**Setup:** For this exercise you need to be logged in to Uppmax. Follow the UPPMAX login instructions.
Organizing data
Before going into the exercises below, you should create in your home folder a specific folder for this practical session and copy a folder with the course data using:
mkdir annotation course
cd annotation_course
ln -s /sw/courses/annotation/2016/course_material/
mkdir practical1
cd practical1
The data we are providing for the course is organized in the following way in the folder annotation_course:
course_material/data/prokka
course_material/data/human
course_material/data/dmel
-
chromosome_4/
-
bam/
-
chromosome/
-
evidence/
-
raw_computes/
-
annotation/
-
cegma/
-
RNAseq/
-
-
full_genome/
course_material/data/blastdb/
course_material/git/
course_material/lib/
course_material/script
course_material/augustus_path/
The folder git contains scripts that we will use to analyse or format data. the folder lib contains perl library required by perl script. The Blastdb folder will be used for the functional annotation exercise tomorrow.

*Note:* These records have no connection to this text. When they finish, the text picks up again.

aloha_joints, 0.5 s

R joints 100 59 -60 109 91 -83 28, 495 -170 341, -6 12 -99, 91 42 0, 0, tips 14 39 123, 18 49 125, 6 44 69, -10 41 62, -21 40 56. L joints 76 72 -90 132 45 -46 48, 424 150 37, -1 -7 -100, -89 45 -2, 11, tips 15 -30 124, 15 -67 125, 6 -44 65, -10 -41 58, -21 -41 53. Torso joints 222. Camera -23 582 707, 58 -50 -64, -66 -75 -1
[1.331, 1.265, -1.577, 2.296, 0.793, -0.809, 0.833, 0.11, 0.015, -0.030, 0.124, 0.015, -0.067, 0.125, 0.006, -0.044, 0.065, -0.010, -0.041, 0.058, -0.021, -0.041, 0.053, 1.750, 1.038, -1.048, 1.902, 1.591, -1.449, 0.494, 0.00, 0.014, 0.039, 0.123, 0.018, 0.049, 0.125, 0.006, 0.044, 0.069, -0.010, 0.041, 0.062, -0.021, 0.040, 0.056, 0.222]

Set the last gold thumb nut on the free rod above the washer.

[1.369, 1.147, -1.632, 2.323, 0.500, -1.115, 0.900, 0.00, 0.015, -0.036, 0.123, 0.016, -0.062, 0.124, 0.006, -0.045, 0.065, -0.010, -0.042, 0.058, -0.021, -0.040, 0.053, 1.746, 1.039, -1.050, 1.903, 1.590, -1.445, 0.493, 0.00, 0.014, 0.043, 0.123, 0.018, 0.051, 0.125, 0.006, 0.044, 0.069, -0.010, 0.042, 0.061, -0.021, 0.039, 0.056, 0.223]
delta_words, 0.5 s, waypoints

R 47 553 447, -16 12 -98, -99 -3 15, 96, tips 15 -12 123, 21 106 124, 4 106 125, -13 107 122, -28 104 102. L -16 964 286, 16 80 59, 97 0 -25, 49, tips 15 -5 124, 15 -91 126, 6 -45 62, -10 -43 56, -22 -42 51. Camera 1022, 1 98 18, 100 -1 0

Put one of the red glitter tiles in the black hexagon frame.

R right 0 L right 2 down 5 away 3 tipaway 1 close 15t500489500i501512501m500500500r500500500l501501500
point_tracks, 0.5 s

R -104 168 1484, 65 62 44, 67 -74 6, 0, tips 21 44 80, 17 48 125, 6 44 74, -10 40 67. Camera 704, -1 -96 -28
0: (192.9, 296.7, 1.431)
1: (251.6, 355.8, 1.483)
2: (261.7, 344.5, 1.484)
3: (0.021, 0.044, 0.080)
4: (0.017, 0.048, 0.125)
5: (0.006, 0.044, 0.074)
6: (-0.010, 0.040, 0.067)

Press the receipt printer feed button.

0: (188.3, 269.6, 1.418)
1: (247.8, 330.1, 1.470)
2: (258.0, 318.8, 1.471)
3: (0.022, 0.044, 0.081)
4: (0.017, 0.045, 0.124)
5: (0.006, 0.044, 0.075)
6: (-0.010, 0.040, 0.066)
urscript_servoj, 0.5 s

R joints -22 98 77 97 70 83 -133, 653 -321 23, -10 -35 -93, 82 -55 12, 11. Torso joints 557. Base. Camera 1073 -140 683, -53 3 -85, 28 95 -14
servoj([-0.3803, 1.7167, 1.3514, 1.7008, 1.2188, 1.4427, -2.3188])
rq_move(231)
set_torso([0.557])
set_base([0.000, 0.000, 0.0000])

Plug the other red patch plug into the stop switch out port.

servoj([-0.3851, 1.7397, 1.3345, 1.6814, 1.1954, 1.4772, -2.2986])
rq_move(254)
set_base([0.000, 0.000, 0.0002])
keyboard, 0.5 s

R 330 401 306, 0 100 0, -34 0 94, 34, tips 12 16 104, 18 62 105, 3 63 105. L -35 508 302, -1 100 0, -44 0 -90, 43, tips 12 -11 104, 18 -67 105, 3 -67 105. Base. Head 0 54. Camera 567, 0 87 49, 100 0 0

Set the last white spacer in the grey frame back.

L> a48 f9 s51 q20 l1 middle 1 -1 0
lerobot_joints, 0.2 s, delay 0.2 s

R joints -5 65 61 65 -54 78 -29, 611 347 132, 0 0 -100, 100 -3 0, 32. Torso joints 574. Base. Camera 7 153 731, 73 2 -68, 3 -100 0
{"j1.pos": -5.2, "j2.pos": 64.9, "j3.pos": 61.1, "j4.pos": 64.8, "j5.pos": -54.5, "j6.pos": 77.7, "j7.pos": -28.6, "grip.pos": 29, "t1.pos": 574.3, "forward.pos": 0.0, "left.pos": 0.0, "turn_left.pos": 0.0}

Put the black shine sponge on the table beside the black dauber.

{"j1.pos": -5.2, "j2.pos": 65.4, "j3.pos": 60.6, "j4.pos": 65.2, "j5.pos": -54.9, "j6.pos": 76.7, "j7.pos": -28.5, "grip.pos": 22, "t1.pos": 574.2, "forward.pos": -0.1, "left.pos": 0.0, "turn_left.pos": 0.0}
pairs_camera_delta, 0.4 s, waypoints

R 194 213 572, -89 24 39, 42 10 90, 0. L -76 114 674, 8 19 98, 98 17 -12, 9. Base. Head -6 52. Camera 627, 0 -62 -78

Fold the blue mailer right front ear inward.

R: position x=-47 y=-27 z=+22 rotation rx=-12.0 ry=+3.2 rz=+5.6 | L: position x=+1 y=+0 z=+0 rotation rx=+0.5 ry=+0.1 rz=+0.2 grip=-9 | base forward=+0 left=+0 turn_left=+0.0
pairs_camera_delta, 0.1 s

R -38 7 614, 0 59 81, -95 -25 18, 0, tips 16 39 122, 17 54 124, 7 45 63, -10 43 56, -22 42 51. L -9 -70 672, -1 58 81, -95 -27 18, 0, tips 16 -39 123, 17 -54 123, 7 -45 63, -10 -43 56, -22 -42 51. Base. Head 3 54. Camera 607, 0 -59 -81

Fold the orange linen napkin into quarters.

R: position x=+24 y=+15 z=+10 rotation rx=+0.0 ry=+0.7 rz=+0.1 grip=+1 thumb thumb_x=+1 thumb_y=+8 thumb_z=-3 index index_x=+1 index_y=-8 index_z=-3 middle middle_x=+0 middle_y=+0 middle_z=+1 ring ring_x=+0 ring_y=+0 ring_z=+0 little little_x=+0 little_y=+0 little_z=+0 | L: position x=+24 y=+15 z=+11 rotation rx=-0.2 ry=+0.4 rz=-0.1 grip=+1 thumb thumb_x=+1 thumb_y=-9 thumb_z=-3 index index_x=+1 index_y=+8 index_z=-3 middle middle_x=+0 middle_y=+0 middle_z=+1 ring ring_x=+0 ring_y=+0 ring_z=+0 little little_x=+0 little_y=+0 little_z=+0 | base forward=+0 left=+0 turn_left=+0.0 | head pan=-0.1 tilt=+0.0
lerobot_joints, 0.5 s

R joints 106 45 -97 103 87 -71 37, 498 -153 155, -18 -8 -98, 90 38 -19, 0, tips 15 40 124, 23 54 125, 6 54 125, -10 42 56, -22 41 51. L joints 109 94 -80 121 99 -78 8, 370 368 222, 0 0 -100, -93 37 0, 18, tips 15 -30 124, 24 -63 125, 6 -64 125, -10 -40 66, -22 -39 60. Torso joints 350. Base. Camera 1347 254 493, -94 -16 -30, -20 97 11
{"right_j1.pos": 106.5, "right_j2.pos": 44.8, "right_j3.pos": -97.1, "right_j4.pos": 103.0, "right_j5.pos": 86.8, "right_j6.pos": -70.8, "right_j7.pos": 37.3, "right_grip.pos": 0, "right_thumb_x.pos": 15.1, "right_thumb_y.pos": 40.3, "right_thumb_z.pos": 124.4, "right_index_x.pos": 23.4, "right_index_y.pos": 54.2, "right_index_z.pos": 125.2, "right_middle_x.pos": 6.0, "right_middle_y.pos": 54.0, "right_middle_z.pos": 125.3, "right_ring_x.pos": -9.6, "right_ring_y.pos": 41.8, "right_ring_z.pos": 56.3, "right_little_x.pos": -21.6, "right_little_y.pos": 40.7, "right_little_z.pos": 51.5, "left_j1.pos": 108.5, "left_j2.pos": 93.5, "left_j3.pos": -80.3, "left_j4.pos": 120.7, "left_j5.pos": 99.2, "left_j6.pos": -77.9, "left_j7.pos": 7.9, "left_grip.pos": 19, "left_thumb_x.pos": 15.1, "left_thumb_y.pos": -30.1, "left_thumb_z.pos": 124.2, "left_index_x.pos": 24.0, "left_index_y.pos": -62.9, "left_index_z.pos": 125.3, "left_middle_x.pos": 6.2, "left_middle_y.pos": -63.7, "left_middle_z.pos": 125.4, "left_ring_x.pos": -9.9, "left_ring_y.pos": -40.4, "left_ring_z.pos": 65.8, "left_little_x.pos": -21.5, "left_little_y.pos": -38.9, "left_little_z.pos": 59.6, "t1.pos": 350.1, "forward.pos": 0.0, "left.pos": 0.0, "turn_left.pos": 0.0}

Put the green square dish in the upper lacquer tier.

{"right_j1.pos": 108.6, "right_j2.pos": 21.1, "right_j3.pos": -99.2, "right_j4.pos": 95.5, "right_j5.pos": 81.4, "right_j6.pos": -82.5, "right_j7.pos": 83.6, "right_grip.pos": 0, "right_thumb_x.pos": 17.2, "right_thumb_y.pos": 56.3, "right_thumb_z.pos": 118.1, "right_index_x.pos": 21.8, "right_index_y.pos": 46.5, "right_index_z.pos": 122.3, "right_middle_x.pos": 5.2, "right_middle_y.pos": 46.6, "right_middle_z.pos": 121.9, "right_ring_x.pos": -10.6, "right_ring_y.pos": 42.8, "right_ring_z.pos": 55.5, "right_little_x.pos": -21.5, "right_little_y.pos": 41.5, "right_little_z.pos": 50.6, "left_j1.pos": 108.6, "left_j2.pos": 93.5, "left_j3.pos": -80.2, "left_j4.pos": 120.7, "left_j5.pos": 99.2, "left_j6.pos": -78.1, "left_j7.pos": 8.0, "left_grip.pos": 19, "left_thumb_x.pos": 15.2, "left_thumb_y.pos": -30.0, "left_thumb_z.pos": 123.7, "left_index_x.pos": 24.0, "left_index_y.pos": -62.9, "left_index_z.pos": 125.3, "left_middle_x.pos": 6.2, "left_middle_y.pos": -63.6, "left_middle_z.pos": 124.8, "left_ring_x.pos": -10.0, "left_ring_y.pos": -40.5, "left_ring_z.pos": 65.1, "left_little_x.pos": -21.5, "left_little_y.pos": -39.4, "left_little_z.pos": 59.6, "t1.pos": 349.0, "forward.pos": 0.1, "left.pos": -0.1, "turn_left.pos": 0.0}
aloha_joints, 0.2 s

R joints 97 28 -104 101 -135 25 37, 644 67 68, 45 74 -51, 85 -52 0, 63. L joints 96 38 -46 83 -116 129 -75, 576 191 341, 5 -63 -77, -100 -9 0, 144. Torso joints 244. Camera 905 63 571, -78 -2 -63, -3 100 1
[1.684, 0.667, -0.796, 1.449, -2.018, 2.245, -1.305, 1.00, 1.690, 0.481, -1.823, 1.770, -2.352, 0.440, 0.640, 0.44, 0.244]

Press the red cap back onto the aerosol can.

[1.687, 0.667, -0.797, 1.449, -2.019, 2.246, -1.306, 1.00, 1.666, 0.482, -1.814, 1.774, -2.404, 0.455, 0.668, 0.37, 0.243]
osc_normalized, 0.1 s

All the files needed for this practical will be in course_material/data/prokka and course_material/augustus_path
Bacterial annotation using Prokka
Before running Prokka on genomes assemblies, it is a good step to start with checking the gene content of the assembly
Checking genes in the assembly
BUSCO2 provides measures for quantitative assessment of genome assembly, gene set, and transcriptome completeness. Genes that make up the BUSCO2 sets for each major lineage are selected from orthologous groups with genes present as single-copy orthologs in at least 90% of the species. It includes 1,066 genes for arthropods, 2,586 for vertebrates, 978 for metazoans, 290 for fungi, 303 for eukaryotes and for bacteria 40 universal marker genes.
You will run BUSCO on 3 bacterial assemblies provided (one E coli, one chlamydia and one streptococcus). We will select the lineage set of bacteria.
BUSCO2 is using augustus to run, as we have no administator rights on uppmax we need to copy the config file of augustus in a folder we can write in and set up the environment.
cp -r ~/annotation_course/course_material/augustus_path .
chmod ug+w -R augustus_path
module load bioinfo-tools
module load BUSCO
AUGUSTUS_CONFIG_PATH=augustus_path
BUSCO -i /home/login/annotation_course/course_material/data/prokka/Chlamydia_trachomatis_a_363.fa -o chlamydia_busco -m geno -c 8 -l /sw/apps/bioinfo/BUSCO/v2_lineage_sets/bacteria_odb9
look at the results of busco in short_summary_chlamydia_busco.txt
- what do you see?
- what do you think about this assembly? Is it a good one? can you see any potential problem with continuing the annotation?
- how do you expect the annotation will be?
Do the same for the two other assemblies and answer those questions again.
Prokka
Prokka is a really easy tool to use for bacterial annotation.
You are going to use the same assemblies you used previously for Busco
module load bioinfo-tools
module unload BUSCO
module load prokka
prokka –help
The goal of the exercise is for you to learn how to use prokka and to annotate the 3 assemblies and then visualize them in IGV.
run prokka without any options and then with options of your choices (we encourage you to try at least the options –proteins and –rfam )
Look at the different results obtained :
- Do you see any differences with the different options and no options you used?
- Did you get the annotation you expected after the busco results?
You could now also visualise all this information using a genome browser, such as IGV. IGV requires a genome fasta file and any number of annotation files in GTF or GFF3 format (note that GFF3 formatted file tend to look a bit weird in IGV sometimes).
Transfer the gff3 files to your computer using scp:
scp login@milou.uppmax.uu.se:/home/login/annotation_course/practical1/prokka/YOURFILE .
- Do you see any differences with the different options and no option you used?